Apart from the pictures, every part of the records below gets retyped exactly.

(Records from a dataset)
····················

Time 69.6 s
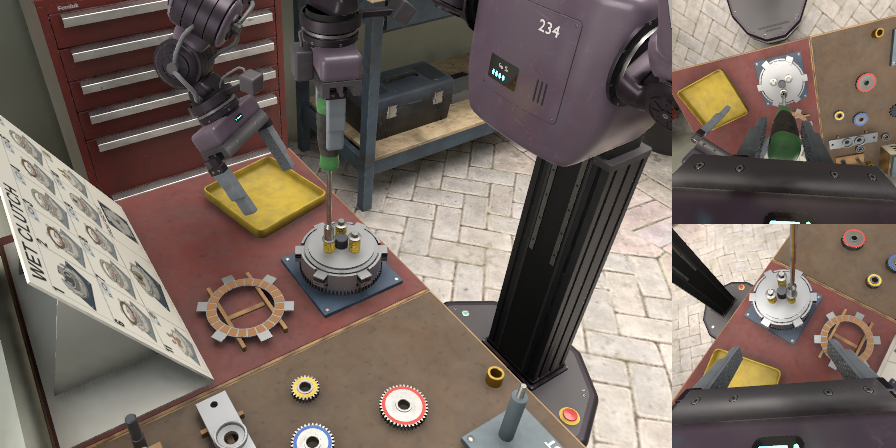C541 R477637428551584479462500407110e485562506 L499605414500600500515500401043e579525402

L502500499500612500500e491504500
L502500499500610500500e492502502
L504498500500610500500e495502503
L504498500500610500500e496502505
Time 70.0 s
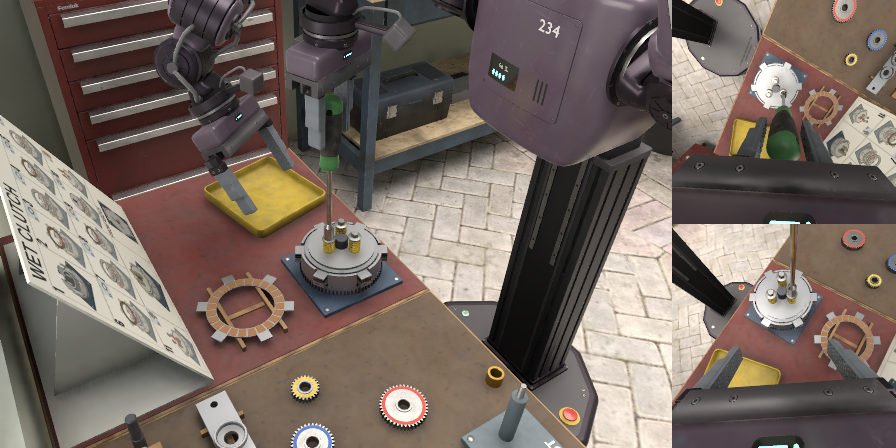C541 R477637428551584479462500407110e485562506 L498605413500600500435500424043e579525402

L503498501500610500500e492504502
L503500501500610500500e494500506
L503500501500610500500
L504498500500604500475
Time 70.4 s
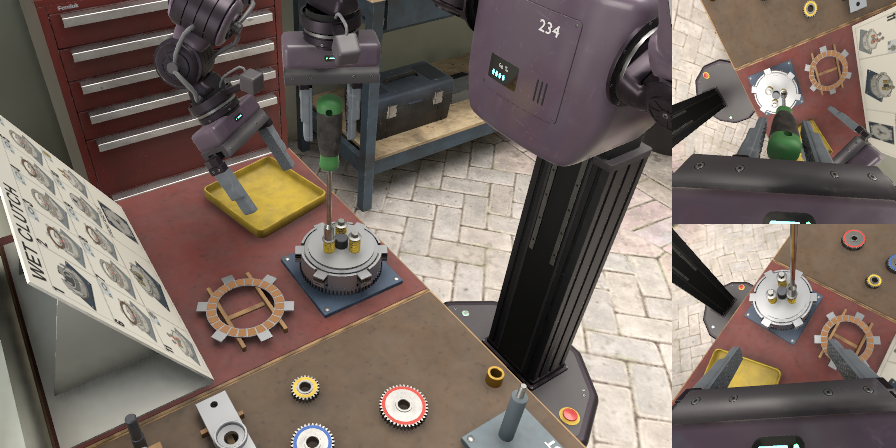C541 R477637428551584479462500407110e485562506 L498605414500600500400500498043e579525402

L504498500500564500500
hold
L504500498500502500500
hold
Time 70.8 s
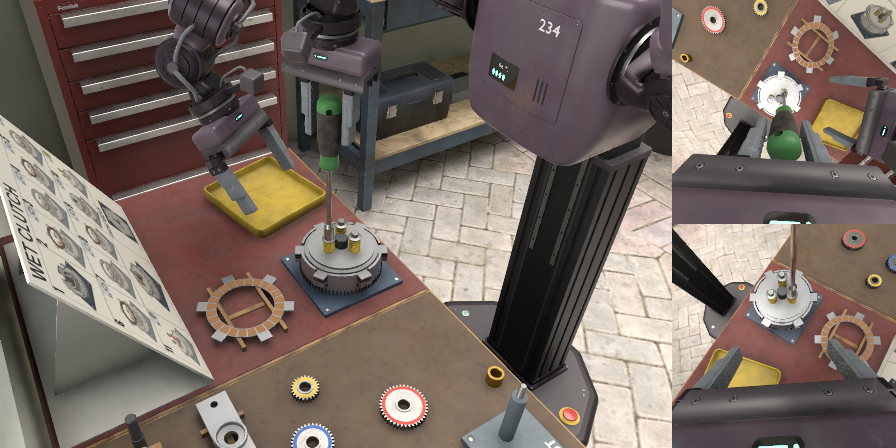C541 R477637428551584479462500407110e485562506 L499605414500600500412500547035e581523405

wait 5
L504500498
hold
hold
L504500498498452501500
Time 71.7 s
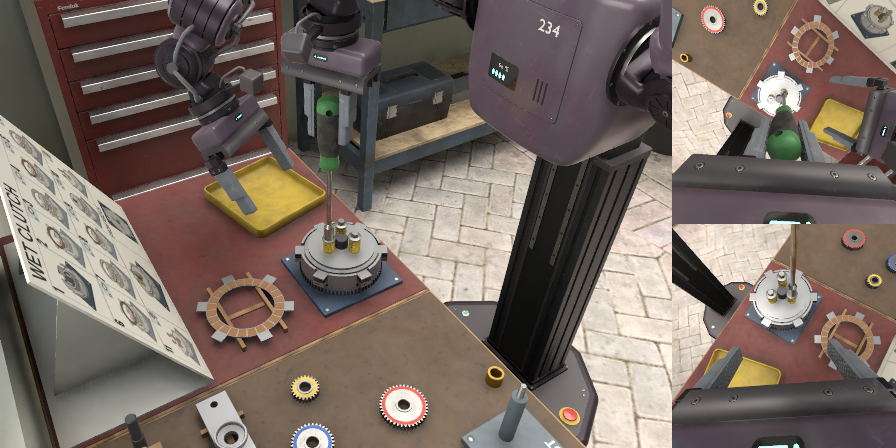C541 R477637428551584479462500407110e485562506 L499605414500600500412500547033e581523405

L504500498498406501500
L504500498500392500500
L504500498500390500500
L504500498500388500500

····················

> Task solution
Time 69.6 s
C541 R477637428551584479462500407110e485562506 L499605414500600500515500401043e579525402

L502500499500612500500e491504500
L502500499500610500500e492502502
L504498500500610500500e495502503
L504498500500610500500e496502505
Time 70.0 s
C541 R477637428551584479462500407110e485562506 L498605413500600500435500424043e579525402

L503498501500610500500e492504502
L503500501500610500500e494500506
L503500501500610500500
L504498500500604500475
Time 70.4 s
C541 R477637428551584479462500407110e485562506 L498605414500600500400500498043e579525402

L504498500500564500500
hold
L504500498500502500500
hold
Time 70.8 s
C541 R477637428551584479462500407110e485562506 L499605414500600500412500547035e581523405

wait 5
L504500498
hold
hold
L504500498498452501500
Time 71.7 s
C541 R477637428551584479462500407110e485562506 L499605414500600500412500547033e581523405

L504500498498406501500
L504500498500392500500
L504500498500390500500
L504500498500388500500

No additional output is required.